1963 feierte die Gemeinde das vierzigjährige Priesterjubiläum des Pfarrers, wobei der Kirchenchor die Rheinbergmesse in A-Dur sang. 1964 erlebte Arfurt die zweite Primiz des Jahrhunderts. Herr Pallottinerpater Johannes Dickopf zelebrierte am 26. Juli sein erstes hl. Meßopfer. Der Kirchenchort verschönte die Feier durch den Vortrag der Mozartmesse in G-Dur und des Chores "Die Himmel erzählen die Ehre Gottes" von Haydn. Die Bläserschar spielte bei der Abholung des Herrn Primizianten "Die Himmel rühmen des Ewigen Ehre" von Beethoven.

An dieser Stelle seien die Namen der im letzten Jahrhundert aus Arfurt hervorgegangenen Priester angefügt:

Pfarrer Jakob Grimm

Pfarrer Jakob Rosbach

Kaplan Heinrich Bausch

Pfarrer Adam Brühl

 

An Ordensschwestern stammen aus Arfurt:

Schwester Caribona (Maria Rosbach)

Schwester Vedasta (Maria Löw)

Schwester Antonella (Matharina Dormagen)

Schwester Ancilla (Franziska Löw)

Schwester Venantia (Ottilie Löw)

Schwester Jakobita (Elisabeth Zell)

Rektor Anton Schneider

Im März 1964 wurde Herr Hauptlehrer Anton Schneider in Würdigung seiner Verdienste um die Schule Arfurts und die Ausbildung zahlreicher Junglehrer zum Rektor ernannt. Ein Jahr später erreichte er die Altersgrenze, mit der seine Pensionierung verbunden war. Aus diesem Anlaß bezeigte ihm Arfurt seine Verehrung und Dankbarkeit durch eine öffentliche Kundgebung, und auf vielfältige Weise auch in privater Form. Mit Recht wurde dabei herhorgehoben, daß Herr Rektor Schneider stets hilfsbereit war, wenn sich jemand an ihn wandte. Und wie oft war das der Fall, besonders in den Jahren nach dem Krieg mit ihren besonderen Schwierigkeiten.

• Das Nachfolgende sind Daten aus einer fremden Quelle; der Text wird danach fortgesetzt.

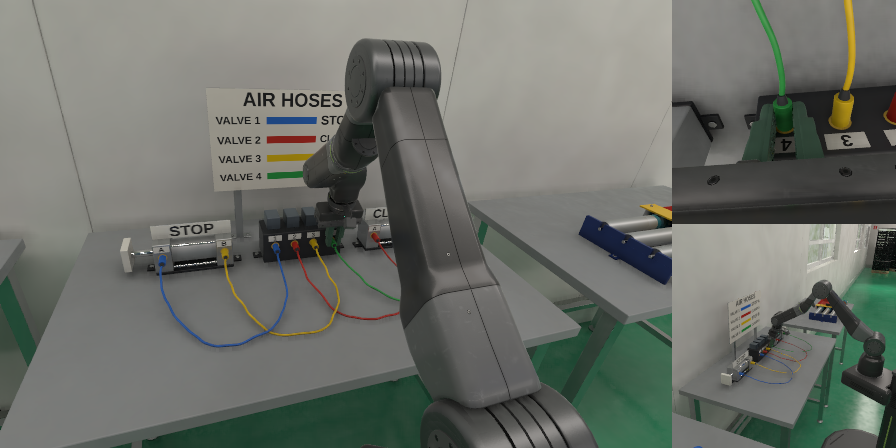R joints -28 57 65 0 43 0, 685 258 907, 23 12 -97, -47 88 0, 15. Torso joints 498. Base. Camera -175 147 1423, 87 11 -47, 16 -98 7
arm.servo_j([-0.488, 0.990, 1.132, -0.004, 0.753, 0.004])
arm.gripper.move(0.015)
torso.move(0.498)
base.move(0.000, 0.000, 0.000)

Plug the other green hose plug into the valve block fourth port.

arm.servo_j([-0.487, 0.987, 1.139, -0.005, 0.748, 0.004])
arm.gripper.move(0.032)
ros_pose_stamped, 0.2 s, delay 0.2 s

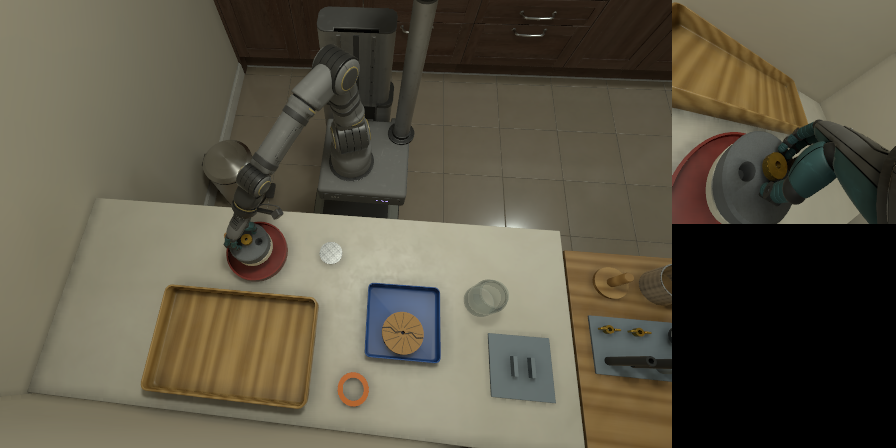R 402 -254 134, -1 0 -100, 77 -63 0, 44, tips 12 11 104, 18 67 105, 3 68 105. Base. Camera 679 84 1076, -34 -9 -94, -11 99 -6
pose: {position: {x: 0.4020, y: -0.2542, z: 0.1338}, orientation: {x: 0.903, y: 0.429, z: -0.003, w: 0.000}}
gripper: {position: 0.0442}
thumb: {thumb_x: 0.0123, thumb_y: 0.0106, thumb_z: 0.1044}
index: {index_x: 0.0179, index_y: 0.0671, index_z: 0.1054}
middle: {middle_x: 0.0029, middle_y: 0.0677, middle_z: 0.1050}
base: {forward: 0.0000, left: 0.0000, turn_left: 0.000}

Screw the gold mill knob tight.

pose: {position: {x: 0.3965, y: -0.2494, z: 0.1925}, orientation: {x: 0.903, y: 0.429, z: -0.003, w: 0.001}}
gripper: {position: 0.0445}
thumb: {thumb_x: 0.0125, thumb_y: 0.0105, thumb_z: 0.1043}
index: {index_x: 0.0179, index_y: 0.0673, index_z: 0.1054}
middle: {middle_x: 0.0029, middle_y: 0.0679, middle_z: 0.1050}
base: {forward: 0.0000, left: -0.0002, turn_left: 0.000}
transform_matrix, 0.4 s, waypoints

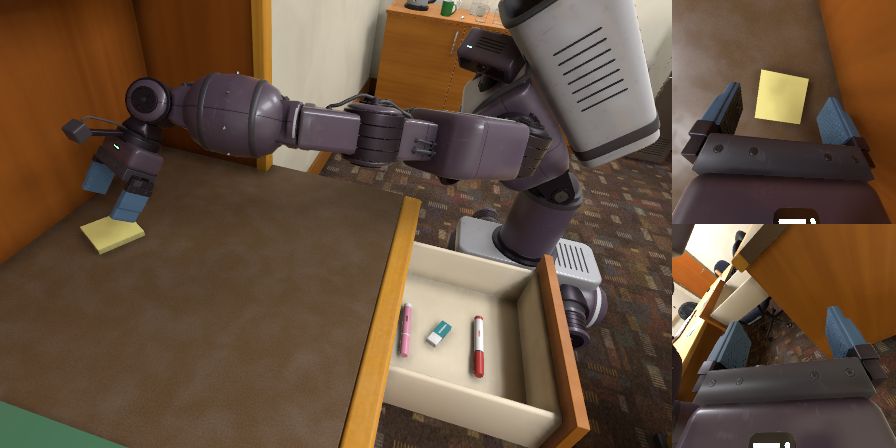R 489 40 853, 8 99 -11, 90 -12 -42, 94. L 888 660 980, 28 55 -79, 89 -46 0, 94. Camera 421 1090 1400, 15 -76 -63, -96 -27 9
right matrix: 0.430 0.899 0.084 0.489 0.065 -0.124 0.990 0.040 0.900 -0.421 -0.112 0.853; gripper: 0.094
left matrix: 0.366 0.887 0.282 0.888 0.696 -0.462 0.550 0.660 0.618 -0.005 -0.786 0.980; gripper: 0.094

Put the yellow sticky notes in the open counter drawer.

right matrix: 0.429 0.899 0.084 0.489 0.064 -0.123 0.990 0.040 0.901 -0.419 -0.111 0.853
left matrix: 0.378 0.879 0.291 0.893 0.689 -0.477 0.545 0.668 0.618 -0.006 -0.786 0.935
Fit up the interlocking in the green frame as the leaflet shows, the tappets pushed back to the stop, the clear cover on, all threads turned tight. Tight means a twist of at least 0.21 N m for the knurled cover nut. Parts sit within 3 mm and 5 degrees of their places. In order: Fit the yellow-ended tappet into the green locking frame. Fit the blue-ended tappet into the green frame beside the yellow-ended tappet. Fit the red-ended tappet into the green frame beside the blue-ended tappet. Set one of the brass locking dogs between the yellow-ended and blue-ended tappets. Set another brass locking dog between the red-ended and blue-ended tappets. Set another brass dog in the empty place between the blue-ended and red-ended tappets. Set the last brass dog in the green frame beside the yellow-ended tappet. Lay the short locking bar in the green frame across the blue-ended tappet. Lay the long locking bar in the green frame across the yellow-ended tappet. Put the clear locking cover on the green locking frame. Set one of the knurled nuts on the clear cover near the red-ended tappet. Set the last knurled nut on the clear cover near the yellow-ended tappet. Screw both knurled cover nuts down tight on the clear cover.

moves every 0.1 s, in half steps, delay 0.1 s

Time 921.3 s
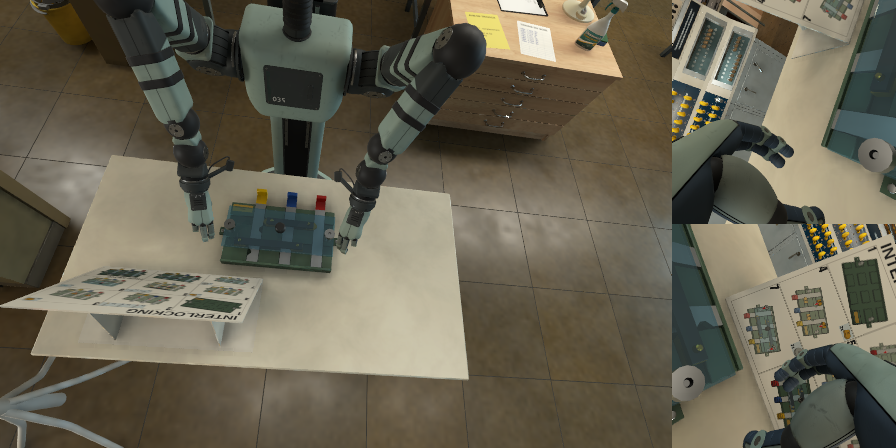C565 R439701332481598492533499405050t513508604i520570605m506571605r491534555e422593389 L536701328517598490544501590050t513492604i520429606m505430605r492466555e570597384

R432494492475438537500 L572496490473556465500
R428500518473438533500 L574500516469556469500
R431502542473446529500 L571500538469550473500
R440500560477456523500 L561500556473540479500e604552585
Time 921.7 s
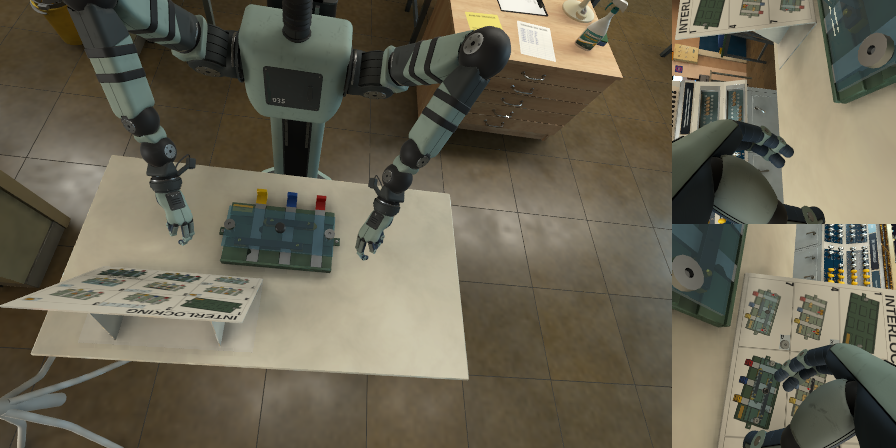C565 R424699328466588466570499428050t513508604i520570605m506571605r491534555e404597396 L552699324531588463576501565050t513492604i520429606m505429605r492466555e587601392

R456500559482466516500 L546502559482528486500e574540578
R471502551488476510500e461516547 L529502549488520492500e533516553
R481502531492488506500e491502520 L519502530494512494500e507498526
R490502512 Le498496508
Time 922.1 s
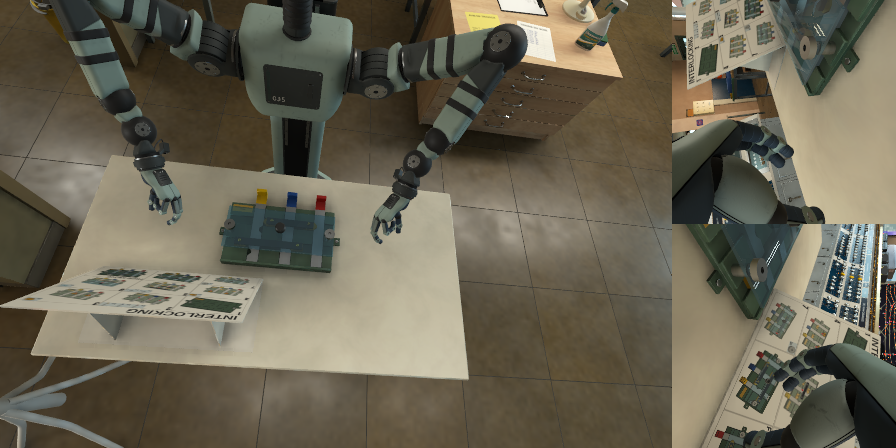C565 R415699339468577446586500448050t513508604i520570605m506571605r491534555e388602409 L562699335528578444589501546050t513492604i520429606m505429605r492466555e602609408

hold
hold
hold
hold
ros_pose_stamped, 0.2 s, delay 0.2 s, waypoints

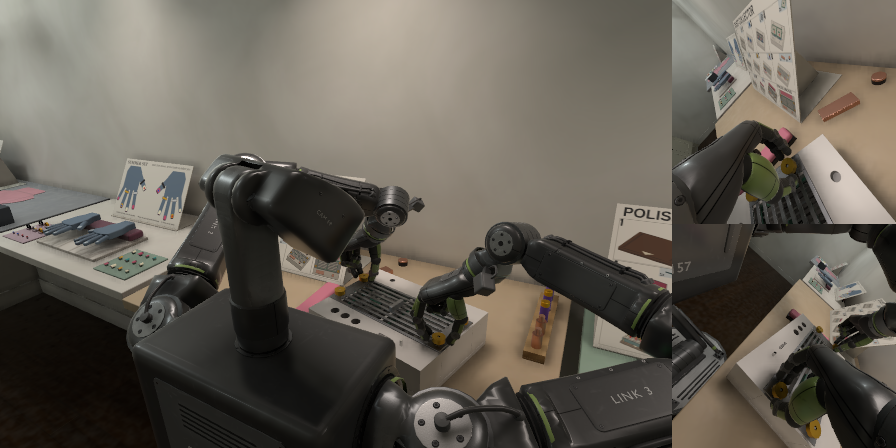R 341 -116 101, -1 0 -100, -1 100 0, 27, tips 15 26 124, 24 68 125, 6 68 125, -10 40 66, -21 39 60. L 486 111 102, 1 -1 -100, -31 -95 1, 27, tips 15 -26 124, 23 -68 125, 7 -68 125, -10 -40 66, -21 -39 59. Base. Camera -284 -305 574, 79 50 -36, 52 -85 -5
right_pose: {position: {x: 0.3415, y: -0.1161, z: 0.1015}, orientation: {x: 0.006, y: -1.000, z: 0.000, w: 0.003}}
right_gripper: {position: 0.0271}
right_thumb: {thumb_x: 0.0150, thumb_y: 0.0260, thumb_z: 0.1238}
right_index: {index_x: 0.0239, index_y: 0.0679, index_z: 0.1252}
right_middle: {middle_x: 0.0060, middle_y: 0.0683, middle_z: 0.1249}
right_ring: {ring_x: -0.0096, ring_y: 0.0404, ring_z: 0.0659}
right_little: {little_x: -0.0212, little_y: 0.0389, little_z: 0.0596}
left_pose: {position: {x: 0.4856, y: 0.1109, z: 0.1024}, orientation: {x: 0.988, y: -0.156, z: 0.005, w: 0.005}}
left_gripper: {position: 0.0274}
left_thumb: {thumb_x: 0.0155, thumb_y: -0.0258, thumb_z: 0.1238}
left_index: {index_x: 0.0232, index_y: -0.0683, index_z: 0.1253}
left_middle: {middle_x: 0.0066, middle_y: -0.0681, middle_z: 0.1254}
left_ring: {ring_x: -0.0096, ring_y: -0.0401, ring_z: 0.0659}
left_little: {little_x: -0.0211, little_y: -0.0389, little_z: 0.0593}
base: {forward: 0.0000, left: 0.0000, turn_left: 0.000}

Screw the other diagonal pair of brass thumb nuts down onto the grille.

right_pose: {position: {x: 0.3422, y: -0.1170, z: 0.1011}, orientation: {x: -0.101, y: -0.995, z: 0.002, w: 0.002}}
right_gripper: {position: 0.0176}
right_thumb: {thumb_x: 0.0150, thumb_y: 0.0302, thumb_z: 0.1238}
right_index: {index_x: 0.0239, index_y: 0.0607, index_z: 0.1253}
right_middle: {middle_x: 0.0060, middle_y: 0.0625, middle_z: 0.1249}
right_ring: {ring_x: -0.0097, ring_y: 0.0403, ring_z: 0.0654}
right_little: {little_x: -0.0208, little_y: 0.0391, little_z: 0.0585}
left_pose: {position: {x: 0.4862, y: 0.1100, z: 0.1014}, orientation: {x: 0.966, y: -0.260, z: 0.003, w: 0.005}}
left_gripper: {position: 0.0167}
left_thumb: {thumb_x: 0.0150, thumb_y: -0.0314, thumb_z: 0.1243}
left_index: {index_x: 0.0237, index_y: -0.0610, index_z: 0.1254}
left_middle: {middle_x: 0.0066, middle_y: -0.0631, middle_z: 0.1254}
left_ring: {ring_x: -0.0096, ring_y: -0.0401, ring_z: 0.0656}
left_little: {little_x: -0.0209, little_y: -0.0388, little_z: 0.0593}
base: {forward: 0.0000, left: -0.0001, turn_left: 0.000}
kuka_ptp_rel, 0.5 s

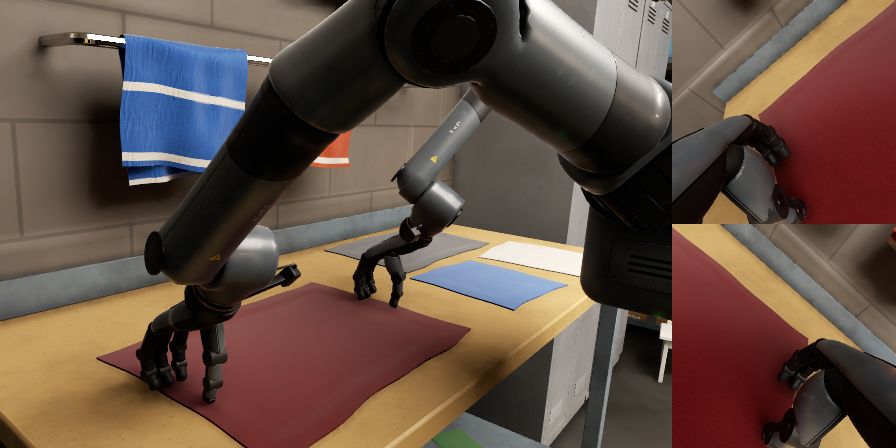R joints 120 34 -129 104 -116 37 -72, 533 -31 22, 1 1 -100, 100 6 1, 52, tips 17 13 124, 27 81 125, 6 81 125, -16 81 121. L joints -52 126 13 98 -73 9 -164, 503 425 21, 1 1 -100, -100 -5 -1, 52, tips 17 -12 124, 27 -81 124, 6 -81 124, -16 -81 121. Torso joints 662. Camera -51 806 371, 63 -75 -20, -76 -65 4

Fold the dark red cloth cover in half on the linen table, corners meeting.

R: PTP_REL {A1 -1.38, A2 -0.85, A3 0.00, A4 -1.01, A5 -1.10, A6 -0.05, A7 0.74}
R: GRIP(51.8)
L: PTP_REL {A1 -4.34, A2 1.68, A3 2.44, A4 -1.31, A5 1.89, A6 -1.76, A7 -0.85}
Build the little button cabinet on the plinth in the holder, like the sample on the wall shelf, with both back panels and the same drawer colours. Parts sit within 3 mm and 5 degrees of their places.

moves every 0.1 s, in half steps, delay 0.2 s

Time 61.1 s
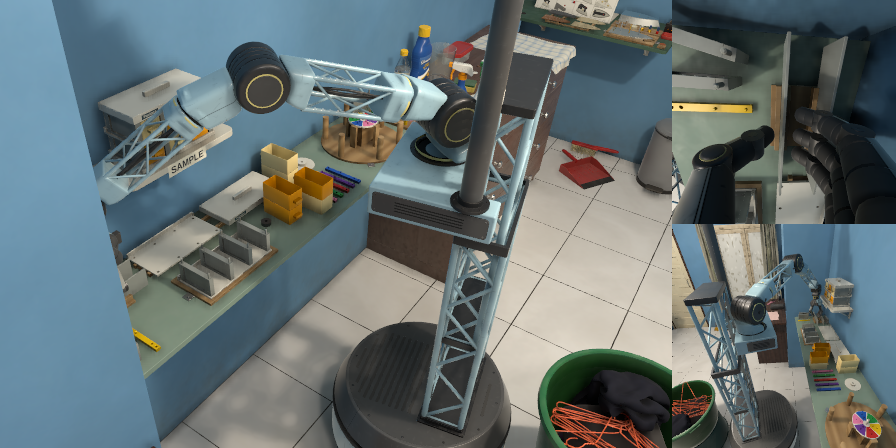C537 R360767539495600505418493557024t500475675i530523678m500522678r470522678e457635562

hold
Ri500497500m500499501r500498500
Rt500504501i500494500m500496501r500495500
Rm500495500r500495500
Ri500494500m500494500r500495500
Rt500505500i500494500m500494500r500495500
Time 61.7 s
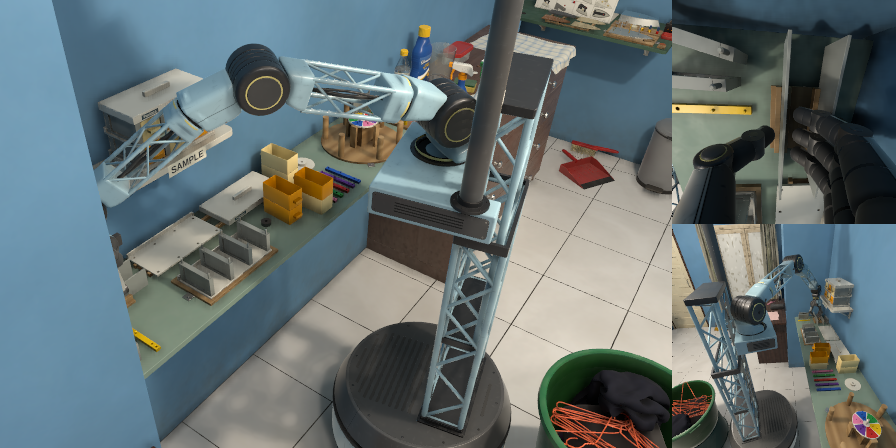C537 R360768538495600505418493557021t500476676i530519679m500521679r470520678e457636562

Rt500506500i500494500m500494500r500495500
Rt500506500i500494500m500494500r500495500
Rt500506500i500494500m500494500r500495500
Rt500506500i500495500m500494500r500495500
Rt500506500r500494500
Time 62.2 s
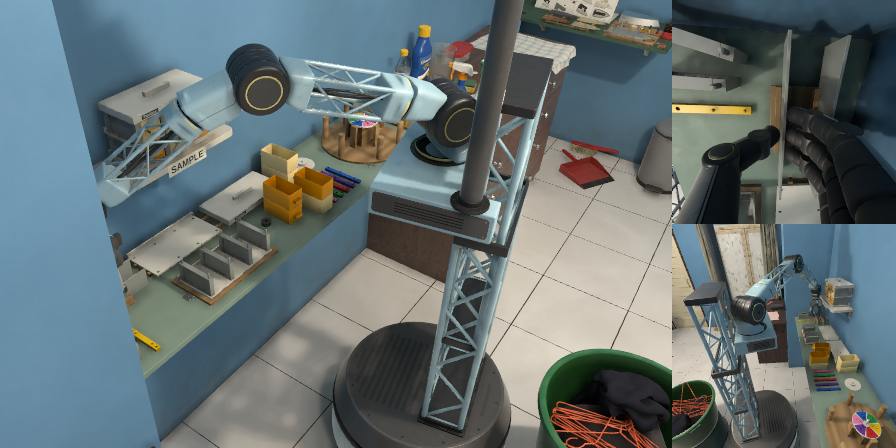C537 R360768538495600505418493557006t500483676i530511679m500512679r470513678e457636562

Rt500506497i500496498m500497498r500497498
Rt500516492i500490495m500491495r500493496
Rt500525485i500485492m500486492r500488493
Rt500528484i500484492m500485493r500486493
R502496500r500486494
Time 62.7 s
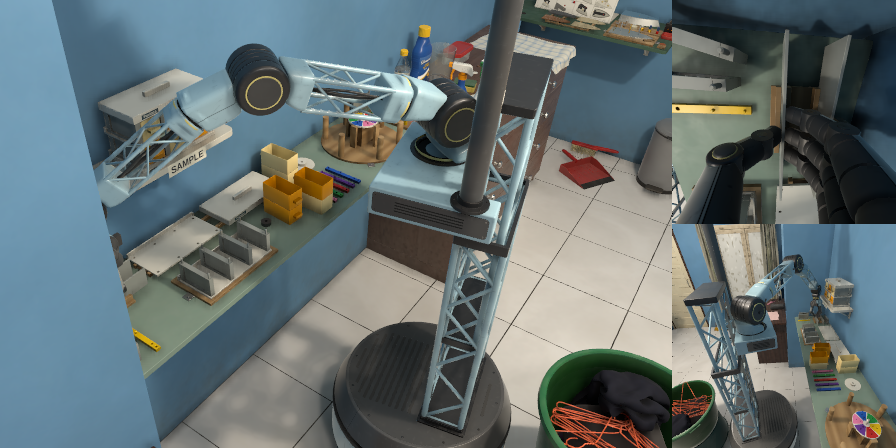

Wie seinem ehemaligen Freund und Kollegen Max Leidl konnte auch ihm der Pfarrer dankbar bestätigen, daß er den gesamten Schulunterricht vom Standpunkt des überzeigten katholischen Glaubens heraus immer die vordringlichste pädagogische Aufgabe gewesen sei.

Daß er auf Bitte des Pfarrers auch weiterhin seine Kraft in den Dienst der Kirche stellen will, sichert ihm unsere Dankbarkeit in vermehrtem Maß Mögen ihm noch viele Jahre gesegneter Tätigkeit beschieden sein!